Leveraging Large Language Models for Predicting Cost and Duration in Software Engineering Projects
Justin Carpenter, Chia-Ying Wu, Nasir U. Eisty
TL;DR
This study investigates using LLMs, specifically GPT-3.5, to predict software project cost and duration and compares them against traditional estimation methods and standard ML approaches across multiple datasets, including ISBSG, Desharnais, and COCOMO. By transforming structured dataset features into natural language prompts and employing careful data quality controls (missing-value stratification), the authors demonstrate that LLMs can achieve competitive accuracy and exhibit robustness to incomplete data, though they do not consistently outperform state-of-the-art ML models. The work contributes a data-centric, prompt-engineering-driven workflow for LLM-based estimation, highlighting potential for easier integration into project management practices and offering practical insights into when LLMs add value versus traditional methods. Overall, the findings suggest LLMs can simplify the estimation process and improve usability while delivering meaningful gains in certain scenarios, with data quality and dataset selection playing pivotal roles in predictive success.
Abstract
Accurate estimation of project costs and durations remains a pivotal challenge in software engineering, directly impacting budgeting and resource management. Traditional estimation techniques, although widely utilized, often fall short due to their complexity and the dynamic nature of software development projects. This study introduces an innovative approach using Large Language Models (LLMs) to enhance the accuracy and usability of project cost predictions.
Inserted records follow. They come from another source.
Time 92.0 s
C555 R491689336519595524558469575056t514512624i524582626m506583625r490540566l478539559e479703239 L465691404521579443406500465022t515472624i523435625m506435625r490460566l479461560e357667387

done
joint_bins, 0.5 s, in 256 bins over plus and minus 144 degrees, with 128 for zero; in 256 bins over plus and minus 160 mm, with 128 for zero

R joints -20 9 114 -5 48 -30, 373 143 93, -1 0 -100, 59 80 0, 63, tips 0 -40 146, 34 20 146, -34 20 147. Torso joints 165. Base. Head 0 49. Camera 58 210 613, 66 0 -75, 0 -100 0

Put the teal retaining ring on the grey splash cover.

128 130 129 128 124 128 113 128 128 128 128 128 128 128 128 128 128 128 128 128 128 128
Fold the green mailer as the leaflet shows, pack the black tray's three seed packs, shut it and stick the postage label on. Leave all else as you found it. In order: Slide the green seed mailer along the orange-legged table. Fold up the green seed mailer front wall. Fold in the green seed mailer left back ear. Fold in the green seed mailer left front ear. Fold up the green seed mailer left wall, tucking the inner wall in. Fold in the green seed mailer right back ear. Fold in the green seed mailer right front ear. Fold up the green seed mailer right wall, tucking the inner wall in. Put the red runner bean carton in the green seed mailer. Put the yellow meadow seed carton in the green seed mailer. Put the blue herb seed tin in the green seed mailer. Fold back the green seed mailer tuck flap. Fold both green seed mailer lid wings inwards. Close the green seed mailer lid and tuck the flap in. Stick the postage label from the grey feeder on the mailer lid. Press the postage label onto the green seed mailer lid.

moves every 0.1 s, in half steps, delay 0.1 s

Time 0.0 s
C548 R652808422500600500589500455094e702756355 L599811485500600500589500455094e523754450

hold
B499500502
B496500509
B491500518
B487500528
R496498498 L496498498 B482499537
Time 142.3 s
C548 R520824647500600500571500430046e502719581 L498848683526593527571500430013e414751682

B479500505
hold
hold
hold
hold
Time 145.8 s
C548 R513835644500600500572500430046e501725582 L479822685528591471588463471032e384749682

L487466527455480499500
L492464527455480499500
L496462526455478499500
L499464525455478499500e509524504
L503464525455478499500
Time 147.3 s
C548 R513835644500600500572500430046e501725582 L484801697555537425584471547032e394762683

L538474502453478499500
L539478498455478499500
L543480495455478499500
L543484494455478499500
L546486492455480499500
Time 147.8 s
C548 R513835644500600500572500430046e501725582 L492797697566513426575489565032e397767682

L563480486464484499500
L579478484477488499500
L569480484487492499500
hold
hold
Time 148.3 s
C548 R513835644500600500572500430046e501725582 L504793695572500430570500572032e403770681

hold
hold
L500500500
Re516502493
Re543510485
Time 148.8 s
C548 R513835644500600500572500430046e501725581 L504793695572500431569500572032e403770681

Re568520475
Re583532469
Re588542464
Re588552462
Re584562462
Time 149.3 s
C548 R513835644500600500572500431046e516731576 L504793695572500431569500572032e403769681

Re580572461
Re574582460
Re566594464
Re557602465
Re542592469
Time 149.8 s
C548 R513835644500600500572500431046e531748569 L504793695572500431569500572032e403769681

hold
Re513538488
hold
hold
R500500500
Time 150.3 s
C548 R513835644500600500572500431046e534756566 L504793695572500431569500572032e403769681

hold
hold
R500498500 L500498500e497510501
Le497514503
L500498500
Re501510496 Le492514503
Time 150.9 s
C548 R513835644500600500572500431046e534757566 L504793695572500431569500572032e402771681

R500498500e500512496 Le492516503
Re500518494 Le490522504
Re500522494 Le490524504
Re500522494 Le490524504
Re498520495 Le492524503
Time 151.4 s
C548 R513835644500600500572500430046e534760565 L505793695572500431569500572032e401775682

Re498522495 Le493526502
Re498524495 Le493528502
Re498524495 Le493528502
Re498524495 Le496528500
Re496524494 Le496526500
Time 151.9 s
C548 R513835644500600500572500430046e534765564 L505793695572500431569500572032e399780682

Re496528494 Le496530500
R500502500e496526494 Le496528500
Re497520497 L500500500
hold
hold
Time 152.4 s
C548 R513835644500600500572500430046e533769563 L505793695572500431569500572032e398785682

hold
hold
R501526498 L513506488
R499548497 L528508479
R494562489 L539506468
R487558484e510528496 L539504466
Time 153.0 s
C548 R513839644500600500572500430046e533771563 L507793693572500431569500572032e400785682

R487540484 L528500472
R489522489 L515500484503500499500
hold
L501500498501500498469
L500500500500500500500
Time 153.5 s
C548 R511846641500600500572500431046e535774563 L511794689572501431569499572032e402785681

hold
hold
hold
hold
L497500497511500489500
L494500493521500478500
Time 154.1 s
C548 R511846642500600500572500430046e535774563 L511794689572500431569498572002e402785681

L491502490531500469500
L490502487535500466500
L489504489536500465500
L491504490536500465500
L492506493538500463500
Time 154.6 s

We explore the efficacy of LLMs against traditional methods and contemporary machine learning techniques, focusing on their potential to simplify the estimation process and provide higher accuracy. Our research is structured around critical inquiries into whether LLMs can outperform existing models, the ease of their integration into current practices, outperform traditional estimation, and why traditional methods still prevail in industry settings. By applying LLMs to a range of real-world datasets and comparing their performance to both state-of-the-art and conventional methods, this study aims to demonstrate that LLMs not only yield more accurate estimates but also offer a user-friendly alternative to complex predictive models, potentially transforming project management strategies within the software industry.